The different CNV calling tools included in this work were originally designed with different aims with respect to their preferred sensitivity and specificity equilibrium or the type of CNVs they expected to detect, and this is reflected in their default parameters and their performance in the initial benchmark. Our aim with this work was to evaluate these CNV callers as potential screening tools in a genetic diagnostics setting and for this reason, we required their maximum sensitivity.

The parameter optimization process allowed us to determine the dataset-specific parameter combination maximizing their sensitivity without an excessive specificity loss. The optimization had a different impact on different tools: while CODEX2 showed a higher sensitivity in all four datasets the rest of the tools showed modest improvements. This is mainly due to the fact that sensitivity was already over 0.9 for most combinations and the number of false negatives to correctly call was small (between 4 and 8) in the per gene metric.

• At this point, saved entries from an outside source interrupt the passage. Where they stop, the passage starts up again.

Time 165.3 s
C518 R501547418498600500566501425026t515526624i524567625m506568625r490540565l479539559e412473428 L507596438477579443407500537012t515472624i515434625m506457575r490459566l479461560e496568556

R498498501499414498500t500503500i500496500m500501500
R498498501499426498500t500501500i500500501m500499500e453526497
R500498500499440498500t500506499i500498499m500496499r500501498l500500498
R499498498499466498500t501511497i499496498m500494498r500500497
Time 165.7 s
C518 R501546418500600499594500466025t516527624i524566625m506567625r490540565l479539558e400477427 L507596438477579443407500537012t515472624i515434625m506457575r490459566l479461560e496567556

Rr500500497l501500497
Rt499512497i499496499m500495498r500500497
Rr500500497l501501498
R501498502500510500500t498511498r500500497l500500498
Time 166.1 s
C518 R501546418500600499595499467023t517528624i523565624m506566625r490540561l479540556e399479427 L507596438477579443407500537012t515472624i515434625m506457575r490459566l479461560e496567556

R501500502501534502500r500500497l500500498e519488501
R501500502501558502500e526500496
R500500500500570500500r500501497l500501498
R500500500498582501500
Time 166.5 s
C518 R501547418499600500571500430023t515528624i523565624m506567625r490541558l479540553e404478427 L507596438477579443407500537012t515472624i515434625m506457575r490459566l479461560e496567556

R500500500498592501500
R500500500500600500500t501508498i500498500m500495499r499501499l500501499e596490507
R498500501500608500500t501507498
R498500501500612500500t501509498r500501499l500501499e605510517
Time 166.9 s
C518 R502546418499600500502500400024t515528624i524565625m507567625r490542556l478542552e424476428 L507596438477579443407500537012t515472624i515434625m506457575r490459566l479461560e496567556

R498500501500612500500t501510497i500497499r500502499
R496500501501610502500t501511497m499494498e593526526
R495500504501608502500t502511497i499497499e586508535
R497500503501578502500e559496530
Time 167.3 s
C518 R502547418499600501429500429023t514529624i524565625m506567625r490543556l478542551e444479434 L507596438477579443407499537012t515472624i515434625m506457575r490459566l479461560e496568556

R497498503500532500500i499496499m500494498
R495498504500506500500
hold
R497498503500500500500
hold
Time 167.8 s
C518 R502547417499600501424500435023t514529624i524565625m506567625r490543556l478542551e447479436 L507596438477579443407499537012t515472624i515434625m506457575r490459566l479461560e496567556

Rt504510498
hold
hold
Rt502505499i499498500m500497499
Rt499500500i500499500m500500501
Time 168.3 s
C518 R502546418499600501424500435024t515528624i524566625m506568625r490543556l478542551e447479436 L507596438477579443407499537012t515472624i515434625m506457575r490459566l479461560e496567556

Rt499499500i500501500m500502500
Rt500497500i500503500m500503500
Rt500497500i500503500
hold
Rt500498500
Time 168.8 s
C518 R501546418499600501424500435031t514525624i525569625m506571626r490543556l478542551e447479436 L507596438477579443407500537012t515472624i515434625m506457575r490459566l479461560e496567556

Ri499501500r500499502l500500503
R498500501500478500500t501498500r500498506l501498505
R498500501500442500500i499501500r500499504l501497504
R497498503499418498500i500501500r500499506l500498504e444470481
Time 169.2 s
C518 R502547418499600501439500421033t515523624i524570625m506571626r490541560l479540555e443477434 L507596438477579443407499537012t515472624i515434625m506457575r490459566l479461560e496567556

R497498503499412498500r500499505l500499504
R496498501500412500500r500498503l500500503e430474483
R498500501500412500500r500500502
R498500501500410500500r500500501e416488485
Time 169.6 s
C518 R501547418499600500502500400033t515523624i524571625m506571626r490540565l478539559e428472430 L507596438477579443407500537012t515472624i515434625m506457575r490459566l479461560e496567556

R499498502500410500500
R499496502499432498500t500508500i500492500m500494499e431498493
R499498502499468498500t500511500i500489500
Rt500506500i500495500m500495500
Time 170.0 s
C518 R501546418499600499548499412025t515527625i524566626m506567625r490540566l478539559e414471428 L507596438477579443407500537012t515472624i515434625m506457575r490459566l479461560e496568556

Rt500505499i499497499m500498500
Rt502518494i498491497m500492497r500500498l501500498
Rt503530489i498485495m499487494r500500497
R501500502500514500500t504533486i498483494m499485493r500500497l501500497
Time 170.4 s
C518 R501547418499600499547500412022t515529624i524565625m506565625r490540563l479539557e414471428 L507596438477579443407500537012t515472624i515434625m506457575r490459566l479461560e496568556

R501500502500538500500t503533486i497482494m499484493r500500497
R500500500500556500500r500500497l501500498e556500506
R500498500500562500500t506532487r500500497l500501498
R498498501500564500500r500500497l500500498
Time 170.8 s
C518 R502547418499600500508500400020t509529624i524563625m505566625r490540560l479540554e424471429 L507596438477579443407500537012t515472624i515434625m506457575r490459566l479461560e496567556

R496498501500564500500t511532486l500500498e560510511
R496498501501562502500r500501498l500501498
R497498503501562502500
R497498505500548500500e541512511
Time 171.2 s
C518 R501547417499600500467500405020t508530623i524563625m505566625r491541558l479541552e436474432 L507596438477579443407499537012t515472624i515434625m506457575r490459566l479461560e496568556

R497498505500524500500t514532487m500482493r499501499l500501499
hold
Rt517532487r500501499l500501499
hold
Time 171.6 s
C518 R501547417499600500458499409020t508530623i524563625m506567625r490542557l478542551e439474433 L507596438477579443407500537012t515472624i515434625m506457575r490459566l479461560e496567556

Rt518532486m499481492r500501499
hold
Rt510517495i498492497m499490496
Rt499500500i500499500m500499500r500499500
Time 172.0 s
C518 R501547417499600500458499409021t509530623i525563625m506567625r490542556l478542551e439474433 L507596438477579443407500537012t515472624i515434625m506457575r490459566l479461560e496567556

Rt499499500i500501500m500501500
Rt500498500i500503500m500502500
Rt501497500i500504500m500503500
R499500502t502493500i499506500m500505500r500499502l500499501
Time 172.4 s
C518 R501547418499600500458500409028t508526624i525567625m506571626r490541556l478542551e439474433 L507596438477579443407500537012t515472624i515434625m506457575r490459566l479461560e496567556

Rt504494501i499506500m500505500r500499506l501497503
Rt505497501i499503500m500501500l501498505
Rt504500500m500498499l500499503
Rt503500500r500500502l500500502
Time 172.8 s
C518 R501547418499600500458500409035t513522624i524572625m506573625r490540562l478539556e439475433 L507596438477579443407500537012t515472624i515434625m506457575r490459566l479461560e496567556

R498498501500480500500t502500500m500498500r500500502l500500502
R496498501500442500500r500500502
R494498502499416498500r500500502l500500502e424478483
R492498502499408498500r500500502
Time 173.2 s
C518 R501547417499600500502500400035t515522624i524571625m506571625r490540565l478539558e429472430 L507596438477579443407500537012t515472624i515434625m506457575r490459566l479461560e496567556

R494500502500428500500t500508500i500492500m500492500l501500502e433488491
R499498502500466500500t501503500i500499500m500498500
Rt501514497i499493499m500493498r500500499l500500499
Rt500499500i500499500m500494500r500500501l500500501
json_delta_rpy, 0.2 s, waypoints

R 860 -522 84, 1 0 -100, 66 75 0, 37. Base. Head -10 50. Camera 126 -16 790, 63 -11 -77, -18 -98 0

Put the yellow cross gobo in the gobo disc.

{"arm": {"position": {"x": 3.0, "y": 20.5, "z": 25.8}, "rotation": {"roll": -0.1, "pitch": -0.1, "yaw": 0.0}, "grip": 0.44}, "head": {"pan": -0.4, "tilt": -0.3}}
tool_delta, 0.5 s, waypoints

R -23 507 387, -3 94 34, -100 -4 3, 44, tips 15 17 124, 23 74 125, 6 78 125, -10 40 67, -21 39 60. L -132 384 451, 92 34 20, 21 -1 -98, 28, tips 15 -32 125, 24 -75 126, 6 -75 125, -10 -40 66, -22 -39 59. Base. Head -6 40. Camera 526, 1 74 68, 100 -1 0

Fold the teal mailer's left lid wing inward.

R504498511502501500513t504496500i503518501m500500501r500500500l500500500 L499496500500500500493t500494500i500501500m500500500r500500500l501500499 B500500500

The final optimized parameters were dataset specific, so we do not recommend using them directly on other datasets where the data have been obtained differently (different capture protocol or sequencing technologies, for example).

Based on our results, we would recommend optimizing the parameters for each specific dataset before adding any CNV calling tool to a genetic diagnostics pipeline to maximize its sensitivity and reduce the risk of misdiagnosis. To that end, we have developed an R framework, CNVbenchmarkeR (freely available at https://github.com/TranslationalBioinformaticsIGTP/CNVbenchmarkeR), that will help to perform the testing and optimization process in any new dataset.

Diagnostics scenario

Two tools showed performance good enough to be implemented as screening methods in the diagnostics scenario evaluated in our two in-house datasets (Fig. 4): DECoN and panelcn.MOPS. While panelcn.MOPS was able to detect all CNVs both with the default and the optimized parameters, DECoN reached almost perfect sensitivity and outperformed panelcn.MOPS specificity when using the optimized parameters, although the difference is not statistically significant. DECoN only missed a mosaic CNV affecting two exons of the NF2 gene. CoNVaDING also detected all CNVs, but the high number of no-call regions reduced its specificity to values between 4.1 and 21.9%, which rendered it non-valid as a screening tool.

The parameter optimization process improved the sensitivity of most tools. For example, for the In-house MiSeq dataset, DECoN sensitivity increased from 98.4% (CI: 91.6–100%) to 100% (CI: 94.4–100%), and the specificity increased from 78.5% (CI: 71.6–84.4%) to 91.3% (CI: 86.0–95.0%). This improvement highlights the importance of fine-tuning the tool parameters for each specific task, and shows that the optimization process performed in this work has been key for the evaluation of the different tools.

The high sensitivity reached by DECoN and panelcn.MOPS in different datasets, where they identified all known CNVs, shows that NGS data can be used as a CNV screening step in a genetic diagnostics setting. This screening step has the potential to improve the diagnostics routines. As an example, the high specificity reached by DECoN in the in-house MiSeq dataset with the optimized parameters means that around 91% of genes with no CNV would not need to be specifically tested for CNVs when using DECoN as a screening step. The resources saved by the reduction in the number of required tests could be used to expand the number of genes analyzed, potentially increasing the final diagnostics yield.

In conclusion, according to our analysis, DECoN and panelcn.MOPS provide the highest performance for CNV screening before orthogonal confirmation. Although panelcn.MOPS showed a slightly higher sensitivity in one of the datasets, DECoN showed a much higher specificity in the diagnostics scenario. Our results also showed that tools performance depends on the dataset. Therefore, it may be important to evaluate potential tools on an in-house dataset before implementing one as a screening method in the diagnostics routine.